Steph Deschamps / June 12, 2022

Will Emmanuel Macron, just re-elected, have a parliamentary majority to implement his program? This is the major issue of the legislative elections. Opposite him, a revitalized left behind Jean-Luc Mélenchon, whose breakthrough will already be seen in the first round this Sunday
After those of a good part of the overseas territories on Saturday, the citizens of metropolitan France are expected to go to the polling stations from 8:00 am. The massive abstention feared - more than 50% of the 48 million voters - could arbitrate the match by proxy between the head of state and the third man of the presidential election, now the boss of the left. Abstention from the legislative elections has only increased since the 1993 elections, rising from 31% that year to 51.3% in 2017. It primarily affects young people and working-class groups.
The left-wing alliance Nupes (LFI, PCF, PS and EELV) is running neck and neck in voting intentions with Ensemble!, a Macronist coalition of LREM/Renaissance, MoDem and Horizons. But in the second round on Sunday, June 19, the reserves of votes could be lacking for the Nupes to go for victory, unless a strong mobilization of abstentionists of the first round. The latest polls published on Friday put Ensemble! in the lead in terms of the number of deputies, but not necessarily with an absolute majority of 289 seats out of 577. 
If Emmanuel Macron were to win only a relative majority, he would be forced to deal with the other parliamentary groups to get his legislation approved. If, in the least likely scenario, Jean-Luc Mélenchon's Nupes won an absolute majority, Emmanuel Macron would be deprived of almost all his powers. It is no longer he who will determine the nation's policy, but the majority in the National Assembly and the Prime Minister who will come from it, summarizes Dominique Rousseau, professor of constitutional law at the University of Pantheon-Sorbonne.
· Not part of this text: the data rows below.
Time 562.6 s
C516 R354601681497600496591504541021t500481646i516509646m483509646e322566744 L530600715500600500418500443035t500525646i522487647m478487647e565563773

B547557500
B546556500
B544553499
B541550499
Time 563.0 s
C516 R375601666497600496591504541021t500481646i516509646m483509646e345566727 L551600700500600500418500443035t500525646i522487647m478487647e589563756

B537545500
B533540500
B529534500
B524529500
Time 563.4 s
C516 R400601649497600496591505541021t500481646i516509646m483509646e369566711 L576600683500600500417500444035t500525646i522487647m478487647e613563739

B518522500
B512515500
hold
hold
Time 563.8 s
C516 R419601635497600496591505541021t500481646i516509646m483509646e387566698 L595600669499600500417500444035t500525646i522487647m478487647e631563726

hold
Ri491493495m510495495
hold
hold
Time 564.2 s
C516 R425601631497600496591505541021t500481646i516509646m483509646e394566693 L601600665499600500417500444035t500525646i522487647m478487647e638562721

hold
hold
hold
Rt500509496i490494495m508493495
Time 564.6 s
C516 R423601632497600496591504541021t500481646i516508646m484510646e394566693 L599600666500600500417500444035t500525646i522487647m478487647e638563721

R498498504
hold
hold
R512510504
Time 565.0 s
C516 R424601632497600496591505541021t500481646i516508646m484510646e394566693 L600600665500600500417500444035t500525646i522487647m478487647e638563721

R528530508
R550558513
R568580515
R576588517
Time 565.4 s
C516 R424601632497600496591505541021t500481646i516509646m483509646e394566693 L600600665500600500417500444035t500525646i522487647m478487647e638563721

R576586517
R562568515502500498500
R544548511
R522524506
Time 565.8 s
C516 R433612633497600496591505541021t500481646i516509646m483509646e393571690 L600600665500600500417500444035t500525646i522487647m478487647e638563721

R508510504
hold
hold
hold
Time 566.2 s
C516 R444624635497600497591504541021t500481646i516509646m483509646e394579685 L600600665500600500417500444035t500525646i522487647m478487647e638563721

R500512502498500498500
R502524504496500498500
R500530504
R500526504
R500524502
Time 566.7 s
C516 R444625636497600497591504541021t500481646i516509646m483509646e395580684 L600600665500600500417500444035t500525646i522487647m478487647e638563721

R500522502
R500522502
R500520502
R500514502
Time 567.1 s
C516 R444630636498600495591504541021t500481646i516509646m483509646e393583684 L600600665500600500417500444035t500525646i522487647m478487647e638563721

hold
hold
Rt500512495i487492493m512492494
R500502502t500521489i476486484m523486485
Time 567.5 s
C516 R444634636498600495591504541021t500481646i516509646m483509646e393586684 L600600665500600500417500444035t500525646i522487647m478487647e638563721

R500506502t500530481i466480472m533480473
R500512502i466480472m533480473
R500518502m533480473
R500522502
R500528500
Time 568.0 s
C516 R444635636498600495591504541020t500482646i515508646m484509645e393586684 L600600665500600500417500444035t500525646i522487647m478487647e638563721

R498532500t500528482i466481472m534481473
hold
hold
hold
On the far right, the RN is showing measured ambitions. After Marine Le Pen won more than 40% of the votes in the second round of the presidential election, the Rassemblement national is, according to the polls, outpaced by the Nupes and Ensemble! for the legislative elections. However, it could obtain between 20 and 40 deputies, compared with eight elected in 2017, and thus form a parliamentary group for the first time since 1986.